12/29/2012 Email this articlePrint this article 
Fred Donovan of DeWitt is retiring after 25 years as a full-time city mail carrier. Donovan ended up following in his father’s footsteps, who worked as a rural mail carrier for 25 years in the Bernard area. Donovan began delivering mail in October 1987 and walked eight miles a day on his route. Photo by Kate Howes
Donovan makes final deliveries Saturday

By Kate Howes
Staff writer

Saturday, after 25 years, Fred Donovan of DeWitt officially will reach the end of his appointed mail route.

Since October 1987 - when the cost of a first-class postage stamp was just 22 cents - Donovan has been a full-time city letter carrier, walking eight miles a day delivering mail to 673 households.

It just so happens, he is retiring after putting in the same amount of time with the United States Postal service as did his father, Aronold, who worked as a rural mail carrier for the Bernard area.

Aronold retired in September 1990 after driving 85 miles a day and making 205 stops on his route that served 230 families.

Donovan says he didn't intend to follow in his father's footsteps - it just sort of worked out that way.

"My wife, Elvira, and I had been working at John Deere for almost 10 years," he relates. "Then, in 1986, the company went on a 6-month strike. I took the postal exam and in the summer of 1987 I got a call from (former DeWitt postmaster) Dan Gisel to work there and I talked it over with Elvira and decided to do it."

The soon-to-be 63-year-old says although it's been a good job and he's had great customers, the time has come to see what the next stage of his life has in store.

"I was 37 when I started," Donovan recalls. "I've enjoyed the job . . . I really have. Its just time for me to move on."
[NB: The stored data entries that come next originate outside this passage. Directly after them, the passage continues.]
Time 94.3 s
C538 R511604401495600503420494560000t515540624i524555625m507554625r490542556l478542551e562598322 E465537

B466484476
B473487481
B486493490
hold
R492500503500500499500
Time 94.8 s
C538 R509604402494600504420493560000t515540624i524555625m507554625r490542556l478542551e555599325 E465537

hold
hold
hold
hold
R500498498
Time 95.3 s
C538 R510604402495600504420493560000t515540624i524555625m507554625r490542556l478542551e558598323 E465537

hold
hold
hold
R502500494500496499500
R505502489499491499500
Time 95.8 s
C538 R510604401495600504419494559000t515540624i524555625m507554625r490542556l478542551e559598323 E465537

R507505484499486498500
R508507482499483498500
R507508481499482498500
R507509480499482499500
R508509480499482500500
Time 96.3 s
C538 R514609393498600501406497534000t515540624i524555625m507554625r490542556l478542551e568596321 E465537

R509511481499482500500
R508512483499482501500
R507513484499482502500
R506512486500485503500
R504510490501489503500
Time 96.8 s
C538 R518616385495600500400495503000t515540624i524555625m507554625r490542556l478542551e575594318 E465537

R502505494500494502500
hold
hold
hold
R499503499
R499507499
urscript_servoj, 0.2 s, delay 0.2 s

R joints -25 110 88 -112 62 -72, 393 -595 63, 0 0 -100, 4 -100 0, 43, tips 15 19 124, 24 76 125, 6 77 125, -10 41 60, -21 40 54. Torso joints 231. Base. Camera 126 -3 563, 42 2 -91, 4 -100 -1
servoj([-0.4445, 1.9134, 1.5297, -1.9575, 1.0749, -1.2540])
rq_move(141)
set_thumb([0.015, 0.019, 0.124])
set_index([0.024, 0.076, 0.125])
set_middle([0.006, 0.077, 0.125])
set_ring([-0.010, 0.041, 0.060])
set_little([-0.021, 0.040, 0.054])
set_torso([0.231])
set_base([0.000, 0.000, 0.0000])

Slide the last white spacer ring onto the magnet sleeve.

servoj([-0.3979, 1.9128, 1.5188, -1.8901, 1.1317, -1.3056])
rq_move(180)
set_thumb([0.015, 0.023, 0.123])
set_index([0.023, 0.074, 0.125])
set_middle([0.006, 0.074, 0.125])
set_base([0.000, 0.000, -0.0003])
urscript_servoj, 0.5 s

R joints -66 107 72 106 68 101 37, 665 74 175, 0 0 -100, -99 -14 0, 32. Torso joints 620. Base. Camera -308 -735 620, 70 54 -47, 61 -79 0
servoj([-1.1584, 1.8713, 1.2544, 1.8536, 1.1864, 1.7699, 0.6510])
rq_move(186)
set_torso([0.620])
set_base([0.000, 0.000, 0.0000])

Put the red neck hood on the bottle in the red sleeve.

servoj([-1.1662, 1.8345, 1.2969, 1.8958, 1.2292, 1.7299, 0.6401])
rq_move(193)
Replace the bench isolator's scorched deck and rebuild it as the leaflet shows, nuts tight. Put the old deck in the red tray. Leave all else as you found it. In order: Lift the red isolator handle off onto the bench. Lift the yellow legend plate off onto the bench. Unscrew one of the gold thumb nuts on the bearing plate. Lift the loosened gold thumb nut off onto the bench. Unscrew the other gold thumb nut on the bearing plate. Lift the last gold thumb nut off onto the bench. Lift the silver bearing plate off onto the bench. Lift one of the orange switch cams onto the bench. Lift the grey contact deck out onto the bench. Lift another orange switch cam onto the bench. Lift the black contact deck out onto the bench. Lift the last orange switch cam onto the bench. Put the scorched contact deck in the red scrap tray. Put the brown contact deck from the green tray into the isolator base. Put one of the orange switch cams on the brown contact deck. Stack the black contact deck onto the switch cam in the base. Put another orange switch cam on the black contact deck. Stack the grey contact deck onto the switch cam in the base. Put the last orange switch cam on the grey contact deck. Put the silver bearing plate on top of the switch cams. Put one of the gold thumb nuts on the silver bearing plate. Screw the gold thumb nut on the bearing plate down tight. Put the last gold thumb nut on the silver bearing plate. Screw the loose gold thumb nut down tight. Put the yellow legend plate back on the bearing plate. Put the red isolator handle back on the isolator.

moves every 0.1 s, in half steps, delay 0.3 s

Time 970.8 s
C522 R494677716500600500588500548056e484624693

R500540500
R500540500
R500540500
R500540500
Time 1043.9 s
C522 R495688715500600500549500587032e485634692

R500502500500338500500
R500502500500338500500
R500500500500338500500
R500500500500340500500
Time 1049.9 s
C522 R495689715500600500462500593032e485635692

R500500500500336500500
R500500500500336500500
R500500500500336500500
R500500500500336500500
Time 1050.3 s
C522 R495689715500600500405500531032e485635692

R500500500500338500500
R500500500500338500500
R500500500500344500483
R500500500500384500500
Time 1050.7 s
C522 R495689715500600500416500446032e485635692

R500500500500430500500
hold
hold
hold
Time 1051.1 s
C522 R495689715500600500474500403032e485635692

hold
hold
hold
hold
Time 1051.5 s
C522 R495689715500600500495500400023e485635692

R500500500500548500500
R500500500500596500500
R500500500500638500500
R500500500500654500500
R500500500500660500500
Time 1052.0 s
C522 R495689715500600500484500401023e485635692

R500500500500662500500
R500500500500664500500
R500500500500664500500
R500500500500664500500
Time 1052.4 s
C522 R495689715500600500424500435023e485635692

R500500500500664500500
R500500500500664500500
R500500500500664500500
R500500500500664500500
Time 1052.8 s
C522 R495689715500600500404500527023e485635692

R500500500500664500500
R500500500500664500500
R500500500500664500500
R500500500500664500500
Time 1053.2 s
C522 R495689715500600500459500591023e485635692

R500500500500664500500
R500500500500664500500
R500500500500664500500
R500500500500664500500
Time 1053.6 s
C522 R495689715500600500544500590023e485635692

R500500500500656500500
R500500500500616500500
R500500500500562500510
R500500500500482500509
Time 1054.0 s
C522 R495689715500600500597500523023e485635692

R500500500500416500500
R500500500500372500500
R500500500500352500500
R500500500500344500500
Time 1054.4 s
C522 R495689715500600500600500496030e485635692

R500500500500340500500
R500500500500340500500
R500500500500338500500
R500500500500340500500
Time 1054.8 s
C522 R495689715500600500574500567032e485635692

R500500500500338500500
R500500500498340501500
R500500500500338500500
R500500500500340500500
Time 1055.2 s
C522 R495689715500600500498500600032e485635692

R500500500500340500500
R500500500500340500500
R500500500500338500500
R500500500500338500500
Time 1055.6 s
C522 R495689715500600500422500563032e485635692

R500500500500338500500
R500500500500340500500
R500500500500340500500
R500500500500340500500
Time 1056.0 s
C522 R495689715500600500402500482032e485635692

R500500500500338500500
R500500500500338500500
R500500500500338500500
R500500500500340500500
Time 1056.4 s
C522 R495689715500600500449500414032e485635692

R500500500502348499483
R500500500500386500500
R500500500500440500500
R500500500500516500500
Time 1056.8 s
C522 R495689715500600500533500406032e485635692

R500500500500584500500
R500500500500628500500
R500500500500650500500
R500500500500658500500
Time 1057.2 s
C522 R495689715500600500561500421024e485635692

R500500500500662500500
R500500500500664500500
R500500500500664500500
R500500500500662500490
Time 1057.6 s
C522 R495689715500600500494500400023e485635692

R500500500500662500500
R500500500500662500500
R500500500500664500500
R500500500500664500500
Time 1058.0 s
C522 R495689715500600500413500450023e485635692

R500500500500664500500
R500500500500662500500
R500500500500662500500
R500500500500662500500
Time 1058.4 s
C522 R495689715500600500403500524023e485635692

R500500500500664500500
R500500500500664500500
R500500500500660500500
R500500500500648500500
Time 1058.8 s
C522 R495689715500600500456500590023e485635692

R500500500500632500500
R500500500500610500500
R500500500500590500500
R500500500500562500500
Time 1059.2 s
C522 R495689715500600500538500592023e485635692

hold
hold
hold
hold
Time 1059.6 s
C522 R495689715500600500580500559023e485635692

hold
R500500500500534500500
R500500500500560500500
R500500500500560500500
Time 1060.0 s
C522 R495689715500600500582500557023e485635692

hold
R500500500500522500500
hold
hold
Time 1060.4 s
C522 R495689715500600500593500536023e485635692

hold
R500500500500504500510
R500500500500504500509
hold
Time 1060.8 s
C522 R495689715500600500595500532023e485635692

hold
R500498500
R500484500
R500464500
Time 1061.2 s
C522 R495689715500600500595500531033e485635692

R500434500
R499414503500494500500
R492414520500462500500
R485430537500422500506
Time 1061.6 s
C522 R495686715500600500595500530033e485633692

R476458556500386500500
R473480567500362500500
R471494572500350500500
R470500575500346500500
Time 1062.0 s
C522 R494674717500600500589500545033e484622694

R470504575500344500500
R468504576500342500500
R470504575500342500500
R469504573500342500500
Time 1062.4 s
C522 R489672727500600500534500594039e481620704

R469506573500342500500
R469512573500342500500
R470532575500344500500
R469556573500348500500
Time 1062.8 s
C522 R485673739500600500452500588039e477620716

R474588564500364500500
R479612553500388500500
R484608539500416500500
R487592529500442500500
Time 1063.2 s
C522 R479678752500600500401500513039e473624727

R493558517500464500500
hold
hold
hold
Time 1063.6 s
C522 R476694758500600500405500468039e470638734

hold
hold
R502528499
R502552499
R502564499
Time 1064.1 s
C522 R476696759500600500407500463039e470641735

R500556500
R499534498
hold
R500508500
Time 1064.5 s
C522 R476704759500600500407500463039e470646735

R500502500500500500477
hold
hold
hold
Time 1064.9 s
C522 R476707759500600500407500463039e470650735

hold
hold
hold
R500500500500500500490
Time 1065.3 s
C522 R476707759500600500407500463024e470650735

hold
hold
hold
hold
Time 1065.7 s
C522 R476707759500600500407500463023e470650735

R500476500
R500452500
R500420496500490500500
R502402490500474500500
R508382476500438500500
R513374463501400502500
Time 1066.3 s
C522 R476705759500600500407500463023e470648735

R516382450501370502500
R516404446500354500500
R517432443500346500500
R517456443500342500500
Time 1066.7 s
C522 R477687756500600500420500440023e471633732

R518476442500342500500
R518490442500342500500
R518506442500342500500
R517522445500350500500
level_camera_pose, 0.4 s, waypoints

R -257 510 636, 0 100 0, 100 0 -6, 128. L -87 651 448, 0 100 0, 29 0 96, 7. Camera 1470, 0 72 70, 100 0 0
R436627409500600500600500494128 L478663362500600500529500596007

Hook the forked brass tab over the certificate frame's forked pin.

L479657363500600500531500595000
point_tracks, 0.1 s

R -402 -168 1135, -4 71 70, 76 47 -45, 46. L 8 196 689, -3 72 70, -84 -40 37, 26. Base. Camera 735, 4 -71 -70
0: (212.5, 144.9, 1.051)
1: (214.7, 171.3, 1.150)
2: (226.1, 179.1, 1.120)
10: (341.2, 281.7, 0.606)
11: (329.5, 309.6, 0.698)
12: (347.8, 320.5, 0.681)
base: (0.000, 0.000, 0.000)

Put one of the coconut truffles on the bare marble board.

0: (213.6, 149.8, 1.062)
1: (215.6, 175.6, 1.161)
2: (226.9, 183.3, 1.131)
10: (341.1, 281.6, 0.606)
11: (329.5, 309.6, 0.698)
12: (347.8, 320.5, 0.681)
He'll take with him lots of memories, most of them fond but a few others he'd just as soon forget.

"I've had customers who have shown me gratitude during the holidays," Donovan shares. "I've also had a dog come at me through a picture window."

He even once was caught completely off guard by a tiny dog that leaped up and bit him on his behind.

Of course, there's the variety of weather conditions Donovan has endured to make sure his customers get their letters, postcards, bills and boxes on time.

Yet, all in all, Donovan has found his career with the postal service to be a satisfying one.

While residents no longer will see him hustling from house to house with a stack of mail in one hand and giving a friendly wave to passers-by with the other, Donovan will long be remembered for his years of devoted service.

"It really has been a good job," he says. "I enjoyed my customers. We'll see what comes next for me."